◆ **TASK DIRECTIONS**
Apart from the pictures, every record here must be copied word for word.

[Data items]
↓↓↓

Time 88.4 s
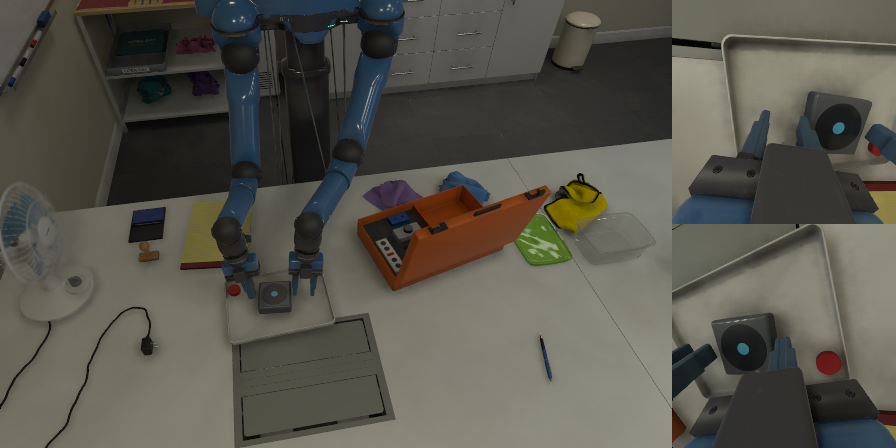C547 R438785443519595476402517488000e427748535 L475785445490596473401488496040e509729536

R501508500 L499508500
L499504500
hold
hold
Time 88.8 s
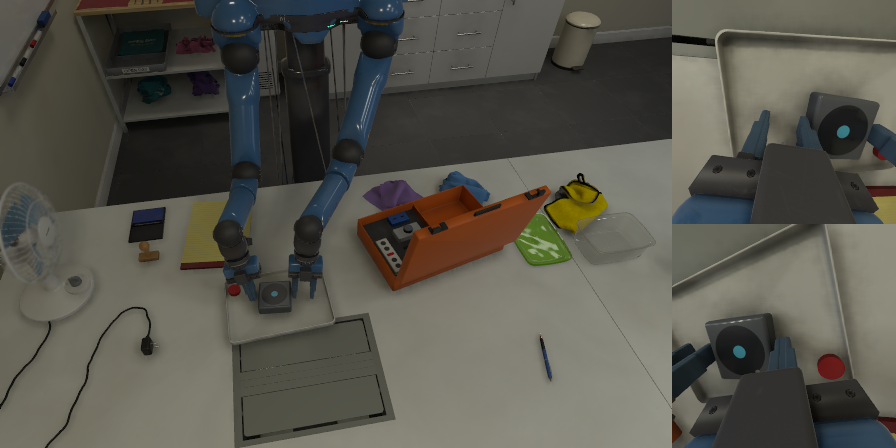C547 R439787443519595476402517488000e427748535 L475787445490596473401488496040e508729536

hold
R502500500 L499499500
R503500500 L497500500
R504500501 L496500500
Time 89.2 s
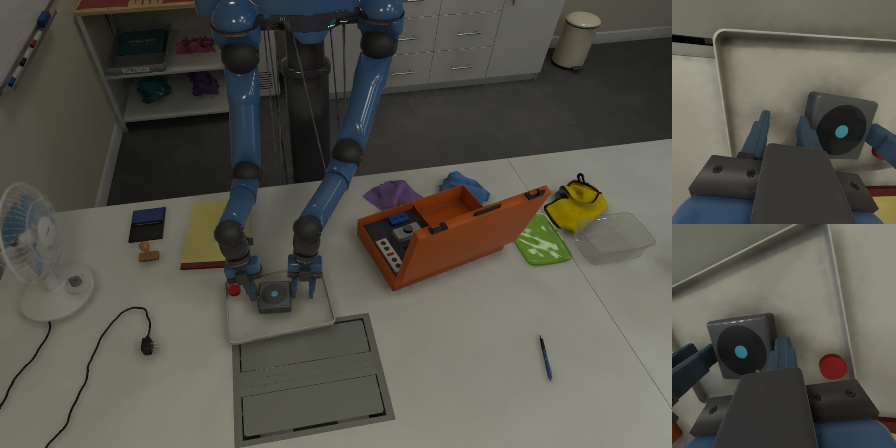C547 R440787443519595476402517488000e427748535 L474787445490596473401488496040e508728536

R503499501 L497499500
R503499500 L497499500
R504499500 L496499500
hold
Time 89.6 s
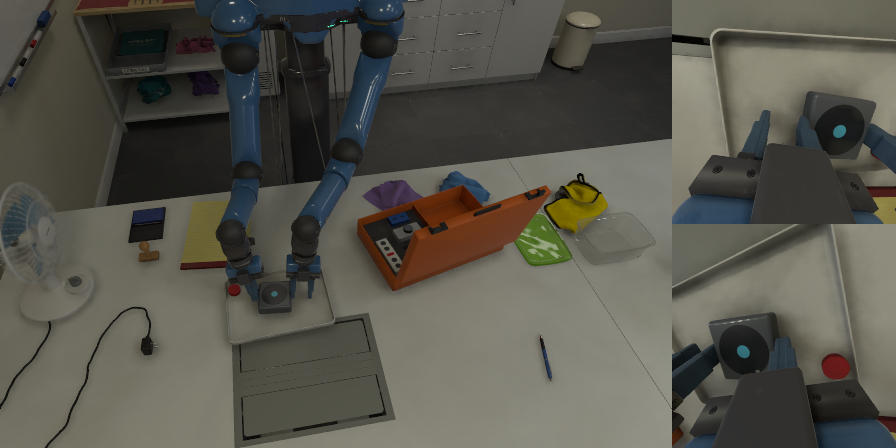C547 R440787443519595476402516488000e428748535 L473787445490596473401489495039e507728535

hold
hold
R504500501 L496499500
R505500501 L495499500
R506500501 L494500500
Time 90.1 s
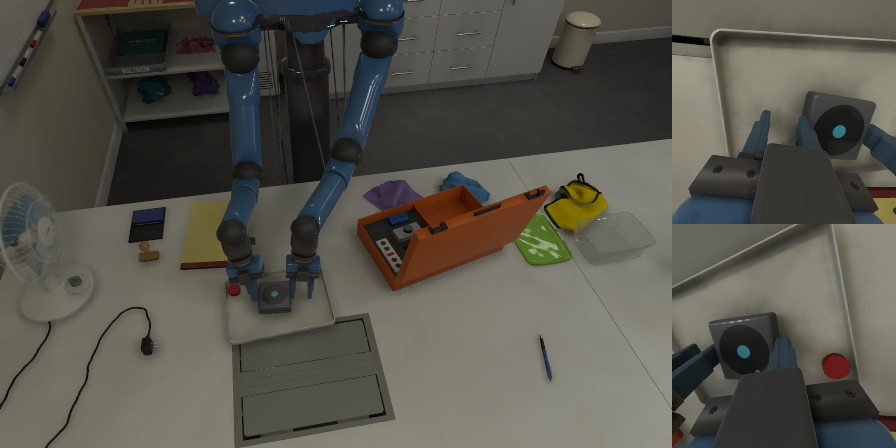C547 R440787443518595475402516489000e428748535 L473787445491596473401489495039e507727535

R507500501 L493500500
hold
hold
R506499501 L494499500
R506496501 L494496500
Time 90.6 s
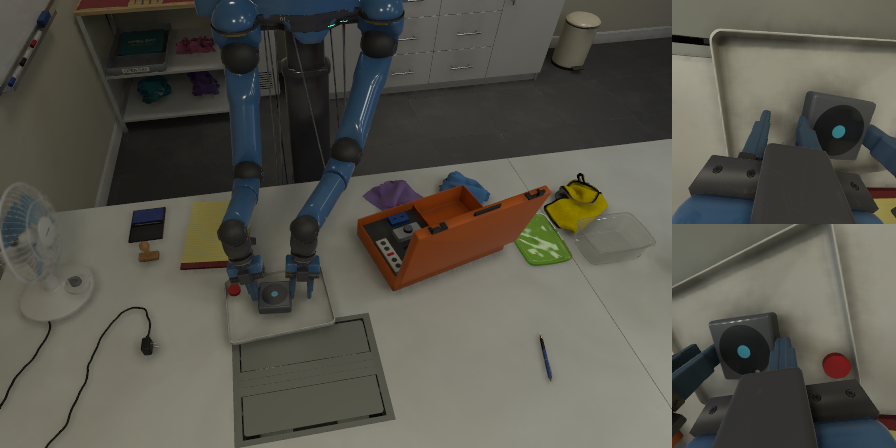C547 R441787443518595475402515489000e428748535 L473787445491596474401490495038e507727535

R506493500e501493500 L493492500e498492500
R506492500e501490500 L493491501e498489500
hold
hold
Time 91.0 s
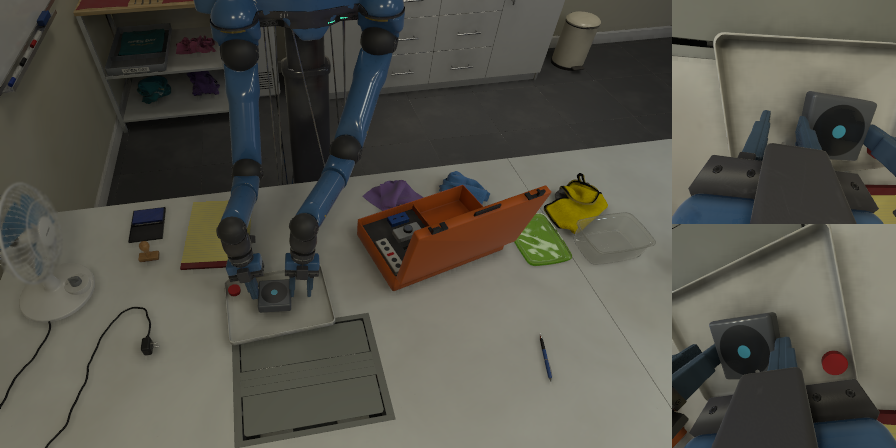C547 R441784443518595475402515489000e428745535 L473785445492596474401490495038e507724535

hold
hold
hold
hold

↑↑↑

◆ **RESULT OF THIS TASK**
Time 88.4 s
C547 R438785443519595476402517488000e427748535 L475785445490596473401488496040e509729536

R501508500 L499508500
L499504500
hold
hold
Time 88.8 s
C547 R439787443519595476402517488000e427748535 L475787445490596473401488496040e508729536

hold
R502500500 L499499500
R503500500 L497500500
R504500501 L496500500
Time 89.2 s
C547 R440787443519595476402517488000e427748535 L474787445490596473401488496040e508728536

R503499501 L497499500
R503499500 L497499500
R504499500 L496499500
hold
Time 89.6 s
C547 R440787443519595476402516488000e428748535 L473787445490596473401489495039e507728535

hold
hold
R504500501 L496499500
R505500501 L495499500
R506500501 L494500500
Time 90.1 s
C547 R440787443518595475402516489000e428748535 L473787445491596473401489495039e507727535

R507500501 L493500500
hold
hold
R506499501 L494499500
R506496501 L494496500
Time 90.6 s
C547 R441787443518595475402515489000e428748535 L473787445491596474401490495038e507727535

R506493500e501493500 L493492500e498492500
R506492500e501490500 L493491501e498489500
hold
hold
Time 91.0 s
C547 R441784443518595475402515489000e428745535 L473785445492596474401490495038e507724535

hold
hold
hold
hold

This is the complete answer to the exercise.